Отец ему ответил: «Если ты приедешь, я тебя приму, но с женой я тебя на порог не пущу, потому что никаких жен и детей подбирать не намерен».
Максим нисколько не обиделся.
И вот году в двадцать первом, еще холодном и голодном (это было поздней осенью или уже к зиме что-то), появился он в Москве. Пришел он к нам с вокзала пешком, а на спине припер трехпудовый мешок муки. Был он одет хорошо: заграничное пальто, золотые зубы, костюм. В Ростове работал переводчиком. Производил прекраснейшее, удивительно пристойное, какое-то великолепное впечатление. К этому времени уже было ему лет шестьдесят, а может быть, чуть побольше.
Спали мы с ним вместе с братом в одной комнате. Комната была холодная, ночью вода замерзала. Когда он разделся, мы ахнули: совершенно юношеское тело, прекрасная мускулатура. Был он солиден, вежлив, удивительно спокоен. Прекрасно рассказывал. Рассказывал о разных странах, где был. И все это было очень интересно и как-то необыкновенно. Только вот в рассказах у него иной раз мелькнет какая-то деталь, настолько уж ни на что не похожая, что как-то даже вздрогнешь.
Вот, например, рассказывает он о Нью-Йорке, и хорошо рассказывает, и вдруг говорит: «А немножко страшновато там жить, высоко очень. Вы знаете, один раз я видел, как ребенок упал с тридцать шестого этажа, упал на землю. Правда, ребенок был маленький, грудной, еще в конверте. Я к нему подбежал, он улыбается. И даже не заметил, что упал». Это, конечно, всех очень поразило.
Или говорит про Мельбурн, и тоже рассказывает очень интересно про Мельбурн. И вдруг добавляет: «А иной раз кенгуру просто по середине улицы, раз-раз, проскочит и скроется. Они там из зоопарка часто убегают». И непонятно, зачем ему нужно было вставлять эти какие-то совершенно привиральные детали. Что-то, очевидно, не совсем нормальное в нем было.
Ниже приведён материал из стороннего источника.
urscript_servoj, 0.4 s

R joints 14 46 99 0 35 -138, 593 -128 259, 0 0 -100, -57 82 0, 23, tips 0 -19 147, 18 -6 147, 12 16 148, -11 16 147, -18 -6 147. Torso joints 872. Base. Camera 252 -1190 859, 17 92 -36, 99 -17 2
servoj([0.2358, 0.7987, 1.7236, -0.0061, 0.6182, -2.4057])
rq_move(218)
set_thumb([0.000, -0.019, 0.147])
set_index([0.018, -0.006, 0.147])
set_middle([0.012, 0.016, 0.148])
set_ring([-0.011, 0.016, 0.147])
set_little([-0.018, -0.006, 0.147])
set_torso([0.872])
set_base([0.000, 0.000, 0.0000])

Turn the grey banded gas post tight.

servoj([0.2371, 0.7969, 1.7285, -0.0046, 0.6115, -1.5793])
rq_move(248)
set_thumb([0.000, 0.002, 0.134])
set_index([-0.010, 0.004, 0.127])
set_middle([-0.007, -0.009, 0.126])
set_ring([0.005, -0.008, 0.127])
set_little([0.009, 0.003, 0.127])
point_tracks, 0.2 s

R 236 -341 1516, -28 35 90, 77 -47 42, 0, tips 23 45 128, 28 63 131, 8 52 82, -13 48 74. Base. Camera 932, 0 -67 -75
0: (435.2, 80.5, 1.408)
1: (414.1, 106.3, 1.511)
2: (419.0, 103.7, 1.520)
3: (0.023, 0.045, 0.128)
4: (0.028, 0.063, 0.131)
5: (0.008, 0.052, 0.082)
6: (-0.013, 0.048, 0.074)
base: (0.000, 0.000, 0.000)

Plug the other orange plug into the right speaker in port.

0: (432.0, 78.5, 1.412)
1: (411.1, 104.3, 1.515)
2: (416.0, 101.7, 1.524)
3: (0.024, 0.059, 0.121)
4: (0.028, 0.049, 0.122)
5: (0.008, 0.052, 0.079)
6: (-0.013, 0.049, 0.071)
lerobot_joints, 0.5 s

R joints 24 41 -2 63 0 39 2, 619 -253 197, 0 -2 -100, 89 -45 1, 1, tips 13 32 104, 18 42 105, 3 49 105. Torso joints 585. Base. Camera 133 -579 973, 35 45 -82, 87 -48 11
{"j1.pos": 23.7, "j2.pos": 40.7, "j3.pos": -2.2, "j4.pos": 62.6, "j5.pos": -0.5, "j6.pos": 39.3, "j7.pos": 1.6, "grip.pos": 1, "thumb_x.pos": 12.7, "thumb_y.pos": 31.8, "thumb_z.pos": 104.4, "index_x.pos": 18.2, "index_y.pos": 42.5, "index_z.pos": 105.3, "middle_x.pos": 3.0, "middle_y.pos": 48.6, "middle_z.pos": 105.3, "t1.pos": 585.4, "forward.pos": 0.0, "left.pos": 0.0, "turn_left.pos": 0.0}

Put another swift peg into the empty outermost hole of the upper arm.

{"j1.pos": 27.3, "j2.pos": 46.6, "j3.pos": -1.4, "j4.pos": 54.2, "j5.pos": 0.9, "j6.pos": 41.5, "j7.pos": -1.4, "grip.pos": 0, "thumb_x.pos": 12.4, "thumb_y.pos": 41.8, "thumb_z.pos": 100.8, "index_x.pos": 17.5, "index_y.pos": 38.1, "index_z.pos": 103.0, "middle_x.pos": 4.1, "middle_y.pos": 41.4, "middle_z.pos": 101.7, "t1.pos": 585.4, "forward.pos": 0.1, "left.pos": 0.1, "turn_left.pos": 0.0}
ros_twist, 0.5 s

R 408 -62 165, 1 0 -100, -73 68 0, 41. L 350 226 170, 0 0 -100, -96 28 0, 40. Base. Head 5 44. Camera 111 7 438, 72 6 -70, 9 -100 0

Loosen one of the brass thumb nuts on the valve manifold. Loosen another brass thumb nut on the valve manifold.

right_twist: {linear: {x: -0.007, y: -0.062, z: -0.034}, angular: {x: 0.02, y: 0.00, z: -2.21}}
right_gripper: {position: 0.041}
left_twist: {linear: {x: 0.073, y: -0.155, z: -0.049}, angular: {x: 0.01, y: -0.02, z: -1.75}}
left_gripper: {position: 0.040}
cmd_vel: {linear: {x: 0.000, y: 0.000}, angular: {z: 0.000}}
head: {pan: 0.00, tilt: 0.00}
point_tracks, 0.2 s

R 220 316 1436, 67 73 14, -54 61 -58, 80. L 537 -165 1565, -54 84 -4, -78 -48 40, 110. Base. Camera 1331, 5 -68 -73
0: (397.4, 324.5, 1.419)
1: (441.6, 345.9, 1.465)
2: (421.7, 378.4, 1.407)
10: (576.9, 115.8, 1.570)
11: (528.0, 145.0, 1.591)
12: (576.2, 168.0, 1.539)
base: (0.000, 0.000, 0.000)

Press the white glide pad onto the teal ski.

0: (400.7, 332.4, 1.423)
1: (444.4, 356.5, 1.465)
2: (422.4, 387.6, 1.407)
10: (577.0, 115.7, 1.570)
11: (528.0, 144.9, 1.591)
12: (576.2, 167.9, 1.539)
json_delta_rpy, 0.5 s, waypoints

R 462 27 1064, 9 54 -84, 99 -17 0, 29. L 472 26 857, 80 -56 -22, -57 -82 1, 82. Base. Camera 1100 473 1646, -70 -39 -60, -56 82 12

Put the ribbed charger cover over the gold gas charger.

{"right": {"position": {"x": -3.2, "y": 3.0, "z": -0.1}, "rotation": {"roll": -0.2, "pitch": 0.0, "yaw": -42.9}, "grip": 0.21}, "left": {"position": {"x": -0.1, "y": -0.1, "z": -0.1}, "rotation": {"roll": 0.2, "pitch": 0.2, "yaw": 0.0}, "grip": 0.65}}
Побыл он у нас два дня, потом поехал в Ленинград к своим детям от первой жены. А там их было двое – Додя и Гриша их звали – Давид и Григорий. Уже сорокалетние с лишком, солидные дети. Один в издательстве работал, другой в кооперации что-то делал. Известны они были всему Ленинграду безупречной честностью. Жили в одном доме, на одной лестничной площадке, квартиры одна против другой. У обоих жены.